Poachers killed three highly endangered Asiatic lions in their only remaining sanctuary in western India, removing their claws and bones and raising fears for the future of the rare cats, wildlife officials said Tuesday.
Rangers at the Gir National Park in the state of Gujarat found the mutilated bodies of two lionesses and a cub on Saturday deep inside the park, said Bharat Pathak, the park's conservation officer.
Only some 350 of the Asiatic lions that once roamed across much of Asia from Turkey to India still exist, all of them in the Gir park. The killings sparked renewed calls from conservationists to set up an alternate sanctuary.
The poachers left the pelts of the lions, taking their claws, bones and skulls - which are highly prized in traditional Chinese medicine - raising fears that a professional gang of poachers was behind the killings, Pathak said.
"Our department has announced a reward of 50,000 rupees (US$1,120; EUR 850) if someone can give a clue about who killed the lions," he said.
While several of the lions have been killed in recent years, this is the first case of poaching inside the protected area. Other lions have been poached when they strayed outside the park or were killed by angry villagers after the lions took their cattle. Hundreds of open wells in the area also act as death traps for the lions.

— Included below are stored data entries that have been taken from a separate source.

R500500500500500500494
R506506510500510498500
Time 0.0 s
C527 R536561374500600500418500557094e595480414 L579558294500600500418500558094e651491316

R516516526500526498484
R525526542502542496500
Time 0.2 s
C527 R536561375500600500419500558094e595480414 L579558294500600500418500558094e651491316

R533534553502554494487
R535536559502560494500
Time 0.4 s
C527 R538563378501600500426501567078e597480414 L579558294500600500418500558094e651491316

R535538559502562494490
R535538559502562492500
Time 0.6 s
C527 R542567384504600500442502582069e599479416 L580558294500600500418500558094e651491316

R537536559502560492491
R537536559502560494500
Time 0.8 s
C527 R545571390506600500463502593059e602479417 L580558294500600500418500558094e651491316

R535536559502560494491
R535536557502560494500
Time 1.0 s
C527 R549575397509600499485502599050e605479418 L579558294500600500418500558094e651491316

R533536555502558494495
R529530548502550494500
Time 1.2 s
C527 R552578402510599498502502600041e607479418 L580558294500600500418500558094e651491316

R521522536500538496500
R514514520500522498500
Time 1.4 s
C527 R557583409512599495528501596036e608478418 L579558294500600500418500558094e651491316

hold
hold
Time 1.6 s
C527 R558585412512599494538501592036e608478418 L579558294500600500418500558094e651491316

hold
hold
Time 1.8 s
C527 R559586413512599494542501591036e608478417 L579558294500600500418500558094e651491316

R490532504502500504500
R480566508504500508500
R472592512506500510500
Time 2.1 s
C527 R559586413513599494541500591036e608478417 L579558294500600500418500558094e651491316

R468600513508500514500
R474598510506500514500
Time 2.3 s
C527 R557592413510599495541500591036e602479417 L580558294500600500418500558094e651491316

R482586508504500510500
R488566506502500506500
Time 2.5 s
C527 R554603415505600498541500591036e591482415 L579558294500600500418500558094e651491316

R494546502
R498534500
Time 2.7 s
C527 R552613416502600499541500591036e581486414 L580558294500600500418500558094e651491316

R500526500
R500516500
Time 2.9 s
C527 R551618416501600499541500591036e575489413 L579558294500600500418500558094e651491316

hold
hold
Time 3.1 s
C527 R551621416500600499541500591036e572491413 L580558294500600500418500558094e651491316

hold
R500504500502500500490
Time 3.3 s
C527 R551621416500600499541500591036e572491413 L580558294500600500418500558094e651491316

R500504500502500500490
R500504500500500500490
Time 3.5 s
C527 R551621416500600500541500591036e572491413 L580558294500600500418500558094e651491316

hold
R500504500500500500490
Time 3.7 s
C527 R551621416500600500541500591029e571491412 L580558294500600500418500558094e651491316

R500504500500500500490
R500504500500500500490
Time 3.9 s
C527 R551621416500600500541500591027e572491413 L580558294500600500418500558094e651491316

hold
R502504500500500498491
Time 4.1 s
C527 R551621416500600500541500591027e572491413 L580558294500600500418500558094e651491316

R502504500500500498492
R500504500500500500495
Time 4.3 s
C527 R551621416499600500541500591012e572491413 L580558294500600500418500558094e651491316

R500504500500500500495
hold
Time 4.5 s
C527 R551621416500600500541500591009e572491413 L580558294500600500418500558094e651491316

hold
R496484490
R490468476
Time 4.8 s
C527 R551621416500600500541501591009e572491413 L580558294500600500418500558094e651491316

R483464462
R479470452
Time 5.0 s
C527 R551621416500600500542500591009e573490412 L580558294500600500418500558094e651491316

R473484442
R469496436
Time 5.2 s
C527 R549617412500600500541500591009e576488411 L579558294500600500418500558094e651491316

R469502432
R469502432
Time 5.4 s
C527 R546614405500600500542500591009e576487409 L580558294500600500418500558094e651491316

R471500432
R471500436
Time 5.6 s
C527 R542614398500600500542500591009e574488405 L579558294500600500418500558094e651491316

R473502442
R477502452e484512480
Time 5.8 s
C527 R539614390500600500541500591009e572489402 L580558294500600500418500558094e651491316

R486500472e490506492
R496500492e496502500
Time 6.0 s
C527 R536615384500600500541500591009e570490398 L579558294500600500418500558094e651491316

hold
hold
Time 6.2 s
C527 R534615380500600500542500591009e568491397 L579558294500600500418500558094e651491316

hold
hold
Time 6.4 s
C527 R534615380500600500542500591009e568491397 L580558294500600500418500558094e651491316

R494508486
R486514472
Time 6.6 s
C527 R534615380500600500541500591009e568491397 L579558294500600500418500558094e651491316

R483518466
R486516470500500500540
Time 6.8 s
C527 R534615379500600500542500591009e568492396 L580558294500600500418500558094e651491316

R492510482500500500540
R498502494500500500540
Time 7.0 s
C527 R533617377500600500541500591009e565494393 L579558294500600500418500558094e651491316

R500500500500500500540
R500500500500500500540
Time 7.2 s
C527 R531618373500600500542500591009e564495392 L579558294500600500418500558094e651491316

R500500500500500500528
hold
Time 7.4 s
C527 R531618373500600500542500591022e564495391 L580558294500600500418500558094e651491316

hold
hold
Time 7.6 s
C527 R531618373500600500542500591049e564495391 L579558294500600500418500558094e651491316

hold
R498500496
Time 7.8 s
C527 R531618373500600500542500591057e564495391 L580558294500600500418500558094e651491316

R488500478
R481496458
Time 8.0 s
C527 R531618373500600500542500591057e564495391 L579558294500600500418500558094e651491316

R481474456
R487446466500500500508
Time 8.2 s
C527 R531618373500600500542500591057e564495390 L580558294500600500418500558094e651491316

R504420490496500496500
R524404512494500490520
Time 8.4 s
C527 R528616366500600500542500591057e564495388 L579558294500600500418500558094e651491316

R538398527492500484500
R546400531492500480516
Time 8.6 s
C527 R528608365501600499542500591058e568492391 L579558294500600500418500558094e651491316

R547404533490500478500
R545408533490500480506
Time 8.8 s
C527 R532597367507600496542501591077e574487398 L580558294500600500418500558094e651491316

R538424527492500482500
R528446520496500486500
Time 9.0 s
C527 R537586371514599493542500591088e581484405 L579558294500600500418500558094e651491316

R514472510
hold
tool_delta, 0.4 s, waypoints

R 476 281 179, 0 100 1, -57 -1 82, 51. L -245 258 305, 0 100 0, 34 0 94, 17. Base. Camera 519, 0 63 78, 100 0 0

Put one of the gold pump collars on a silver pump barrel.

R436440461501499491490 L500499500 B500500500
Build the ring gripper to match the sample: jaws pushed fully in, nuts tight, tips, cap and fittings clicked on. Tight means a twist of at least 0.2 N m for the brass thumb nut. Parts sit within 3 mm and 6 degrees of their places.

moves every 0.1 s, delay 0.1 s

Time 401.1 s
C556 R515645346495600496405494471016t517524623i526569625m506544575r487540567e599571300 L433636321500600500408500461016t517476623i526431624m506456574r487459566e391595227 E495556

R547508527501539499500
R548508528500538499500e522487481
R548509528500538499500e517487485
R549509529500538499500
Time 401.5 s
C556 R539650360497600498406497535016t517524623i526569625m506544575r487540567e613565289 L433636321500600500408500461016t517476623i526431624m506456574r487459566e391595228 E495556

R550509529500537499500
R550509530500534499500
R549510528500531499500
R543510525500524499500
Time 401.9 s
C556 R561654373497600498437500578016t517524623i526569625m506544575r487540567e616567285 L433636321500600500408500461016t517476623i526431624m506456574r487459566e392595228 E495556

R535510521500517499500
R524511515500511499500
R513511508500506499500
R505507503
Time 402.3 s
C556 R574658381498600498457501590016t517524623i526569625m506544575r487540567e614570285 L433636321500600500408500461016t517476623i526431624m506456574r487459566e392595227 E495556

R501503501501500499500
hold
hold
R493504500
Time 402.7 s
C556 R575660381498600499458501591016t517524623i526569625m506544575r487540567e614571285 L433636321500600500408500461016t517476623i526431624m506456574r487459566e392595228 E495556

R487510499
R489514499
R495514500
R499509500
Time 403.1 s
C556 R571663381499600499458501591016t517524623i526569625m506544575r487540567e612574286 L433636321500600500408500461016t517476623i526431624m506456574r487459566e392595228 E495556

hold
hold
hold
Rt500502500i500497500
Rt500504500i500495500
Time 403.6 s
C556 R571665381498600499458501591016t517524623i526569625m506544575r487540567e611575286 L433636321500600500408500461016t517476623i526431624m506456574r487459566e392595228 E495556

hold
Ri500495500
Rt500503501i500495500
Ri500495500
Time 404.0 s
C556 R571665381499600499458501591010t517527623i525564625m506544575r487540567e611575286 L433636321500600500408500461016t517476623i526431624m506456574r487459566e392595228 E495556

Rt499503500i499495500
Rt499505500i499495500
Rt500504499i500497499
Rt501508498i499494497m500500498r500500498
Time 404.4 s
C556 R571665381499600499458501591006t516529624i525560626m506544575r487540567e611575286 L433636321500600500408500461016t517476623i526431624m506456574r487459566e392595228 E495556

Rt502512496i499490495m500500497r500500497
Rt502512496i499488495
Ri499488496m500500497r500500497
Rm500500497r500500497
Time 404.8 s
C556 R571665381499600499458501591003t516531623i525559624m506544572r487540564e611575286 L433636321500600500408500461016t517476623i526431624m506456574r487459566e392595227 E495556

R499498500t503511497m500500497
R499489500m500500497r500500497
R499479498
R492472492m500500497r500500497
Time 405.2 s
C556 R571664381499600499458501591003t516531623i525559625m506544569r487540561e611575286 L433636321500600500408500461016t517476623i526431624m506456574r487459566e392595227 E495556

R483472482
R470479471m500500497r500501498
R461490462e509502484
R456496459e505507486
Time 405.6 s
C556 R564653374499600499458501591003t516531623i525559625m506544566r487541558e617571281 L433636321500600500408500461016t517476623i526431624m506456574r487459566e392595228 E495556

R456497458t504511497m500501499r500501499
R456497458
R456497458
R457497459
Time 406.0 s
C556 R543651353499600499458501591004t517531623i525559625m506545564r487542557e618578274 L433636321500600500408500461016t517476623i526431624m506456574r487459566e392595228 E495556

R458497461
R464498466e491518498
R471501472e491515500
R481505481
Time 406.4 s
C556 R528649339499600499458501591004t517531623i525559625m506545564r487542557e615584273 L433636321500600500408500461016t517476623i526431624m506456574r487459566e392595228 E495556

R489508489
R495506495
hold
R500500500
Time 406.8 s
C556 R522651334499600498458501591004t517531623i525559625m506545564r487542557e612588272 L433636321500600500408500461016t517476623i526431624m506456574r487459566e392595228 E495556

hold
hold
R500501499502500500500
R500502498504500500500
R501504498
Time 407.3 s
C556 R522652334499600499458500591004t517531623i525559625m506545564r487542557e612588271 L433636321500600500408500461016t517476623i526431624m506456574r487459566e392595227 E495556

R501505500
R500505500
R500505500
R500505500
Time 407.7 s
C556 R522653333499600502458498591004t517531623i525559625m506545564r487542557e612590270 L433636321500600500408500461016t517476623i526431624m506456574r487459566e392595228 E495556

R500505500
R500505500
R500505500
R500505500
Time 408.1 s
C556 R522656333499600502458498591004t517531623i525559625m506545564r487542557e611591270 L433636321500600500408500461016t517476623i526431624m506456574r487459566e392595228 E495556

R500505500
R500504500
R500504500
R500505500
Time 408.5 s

"This is of particular importance because it happened right inside the park," said Belinda Wright of the Wildlife Protection Society of India.
"The bones of all big cats are valued in China, they have absolutely no value in India," Wright said. However, the claws are sometimes used for good luck amulets in India, she said.
Pradeep Khanna, the state's chief forest officer, said a request had been made to the government to step up security on India's borders to prevent the body parts from being smuggled out of the country. Park patrols would also be stepped up, he said.
"We will review our security arrangements," he told the CNN-IBN news channel.
Protection for wildlife in India is notoriously lax. Parks do not have enough rangers to keep out poachers. Villagers are often allowed to live within sanctuaries, which leads to growing conflicts between the local populations and animals - particularly tigers, leopards and elephants.
Even a national outcry and a commission set up by Prime Minister Manmohan Singh in 2005 in the wake of revelations that poachers had wiped out every tiger in Sariska, one of India's premier tiger reserves, has failed to stem the killings.
The killings of the lions raised fresh calls to set up a second lion sanctuary. Conservationists fear that keeping all the lions in Gir makes them particularly vulnerable to poaching and disease, the AP reports.
"All big cats are very susceptible to feline diseases," Wright said. "They get hit by disease that runs through the whole population and there is nothing you can do."
In 1972, the government declared the Gir National Park a protected sanctuary for the Asiatic lion, which can be differentiated from the African lion by a characteristic skin fold on its belly. Males also have thinner manes.
However, the government has not succeeded in relocating the thousands of people who live in the forest reserves. The 1,150-square-kilometer (460-square-mile) sanctuary is home to at least 4,000 people and is crisscrossed by a railway track and five roads.
The Indian government has set up a second sanctuary for the lions in the central state of Madhya Pradhesh, but the state government in Gujarat has refused to send any of the lions there, saying they were a symbol of Gujarat.
"This issue has nothing to do with the issue of relocation of lions," Khanna told the Times of India newspaper. "Relocation is not under discussion," he said.